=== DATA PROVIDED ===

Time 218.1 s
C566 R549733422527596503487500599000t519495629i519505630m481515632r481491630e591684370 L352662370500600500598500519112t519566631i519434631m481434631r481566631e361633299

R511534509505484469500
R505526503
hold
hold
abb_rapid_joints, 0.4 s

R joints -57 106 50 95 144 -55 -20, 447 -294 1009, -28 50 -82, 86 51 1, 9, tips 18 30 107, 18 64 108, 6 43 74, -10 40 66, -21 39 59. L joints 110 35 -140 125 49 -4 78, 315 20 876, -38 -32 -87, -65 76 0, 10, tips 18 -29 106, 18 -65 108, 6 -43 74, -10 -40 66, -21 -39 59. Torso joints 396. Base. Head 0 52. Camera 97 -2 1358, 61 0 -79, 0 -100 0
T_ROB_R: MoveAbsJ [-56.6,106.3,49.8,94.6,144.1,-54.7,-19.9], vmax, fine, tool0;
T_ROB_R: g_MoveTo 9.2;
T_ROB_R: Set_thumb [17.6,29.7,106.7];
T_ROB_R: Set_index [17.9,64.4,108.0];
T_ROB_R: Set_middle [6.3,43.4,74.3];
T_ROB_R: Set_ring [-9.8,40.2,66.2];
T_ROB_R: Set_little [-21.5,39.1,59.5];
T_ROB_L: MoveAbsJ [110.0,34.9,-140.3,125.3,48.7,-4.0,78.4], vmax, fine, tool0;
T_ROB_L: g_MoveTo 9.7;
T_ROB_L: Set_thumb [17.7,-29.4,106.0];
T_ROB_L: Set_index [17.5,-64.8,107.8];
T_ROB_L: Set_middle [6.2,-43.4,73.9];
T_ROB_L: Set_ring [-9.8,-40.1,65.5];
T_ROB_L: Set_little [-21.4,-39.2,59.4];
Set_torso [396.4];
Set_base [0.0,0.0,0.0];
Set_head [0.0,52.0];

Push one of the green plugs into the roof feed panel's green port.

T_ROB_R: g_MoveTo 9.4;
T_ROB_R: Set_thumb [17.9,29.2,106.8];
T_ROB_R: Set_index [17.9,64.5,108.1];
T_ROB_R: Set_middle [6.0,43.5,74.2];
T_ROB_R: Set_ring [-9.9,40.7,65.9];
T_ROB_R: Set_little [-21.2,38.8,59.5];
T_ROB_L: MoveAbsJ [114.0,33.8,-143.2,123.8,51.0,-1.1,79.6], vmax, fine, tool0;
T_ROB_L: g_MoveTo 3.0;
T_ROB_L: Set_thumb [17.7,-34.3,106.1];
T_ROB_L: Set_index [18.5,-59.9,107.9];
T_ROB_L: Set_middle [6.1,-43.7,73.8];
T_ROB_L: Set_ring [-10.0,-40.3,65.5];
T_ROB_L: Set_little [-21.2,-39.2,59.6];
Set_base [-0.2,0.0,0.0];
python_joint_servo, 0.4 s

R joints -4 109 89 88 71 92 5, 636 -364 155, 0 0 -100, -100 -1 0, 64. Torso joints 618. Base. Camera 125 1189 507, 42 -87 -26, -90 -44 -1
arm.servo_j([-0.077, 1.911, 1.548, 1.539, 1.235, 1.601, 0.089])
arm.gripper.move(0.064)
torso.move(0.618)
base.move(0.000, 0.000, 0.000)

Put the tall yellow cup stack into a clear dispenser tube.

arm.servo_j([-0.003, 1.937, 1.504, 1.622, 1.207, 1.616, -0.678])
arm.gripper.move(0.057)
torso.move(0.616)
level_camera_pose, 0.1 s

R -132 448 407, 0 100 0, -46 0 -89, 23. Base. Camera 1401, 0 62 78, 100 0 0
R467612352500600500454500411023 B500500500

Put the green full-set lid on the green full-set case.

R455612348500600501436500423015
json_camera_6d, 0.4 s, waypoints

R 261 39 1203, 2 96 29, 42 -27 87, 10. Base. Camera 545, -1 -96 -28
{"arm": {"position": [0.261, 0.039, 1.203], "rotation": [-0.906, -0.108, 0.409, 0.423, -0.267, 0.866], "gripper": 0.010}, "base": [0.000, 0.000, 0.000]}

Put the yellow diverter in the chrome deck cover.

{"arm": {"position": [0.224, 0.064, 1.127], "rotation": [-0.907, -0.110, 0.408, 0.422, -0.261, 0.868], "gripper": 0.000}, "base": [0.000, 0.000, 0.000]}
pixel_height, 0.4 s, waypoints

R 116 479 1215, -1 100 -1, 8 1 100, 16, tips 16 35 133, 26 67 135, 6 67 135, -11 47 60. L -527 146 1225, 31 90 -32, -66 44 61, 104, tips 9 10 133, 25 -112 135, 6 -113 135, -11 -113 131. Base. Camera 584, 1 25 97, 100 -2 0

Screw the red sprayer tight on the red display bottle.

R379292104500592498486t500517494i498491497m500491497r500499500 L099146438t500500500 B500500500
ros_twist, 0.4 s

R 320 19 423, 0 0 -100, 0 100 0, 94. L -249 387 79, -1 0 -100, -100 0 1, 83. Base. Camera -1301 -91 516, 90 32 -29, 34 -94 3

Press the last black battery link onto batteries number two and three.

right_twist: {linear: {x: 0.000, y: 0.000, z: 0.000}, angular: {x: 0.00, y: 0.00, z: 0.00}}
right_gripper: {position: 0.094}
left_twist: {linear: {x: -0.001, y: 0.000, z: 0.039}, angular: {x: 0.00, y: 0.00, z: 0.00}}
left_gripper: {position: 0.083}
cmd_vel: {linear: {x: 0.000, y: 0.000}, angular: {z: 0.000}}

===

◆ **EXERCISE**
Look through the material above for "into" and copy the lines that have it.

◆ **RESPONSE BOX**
Push one of the green plugs into the roof feed panel's green port.
Put the tall yellow cup stack into a clear dispenser tube.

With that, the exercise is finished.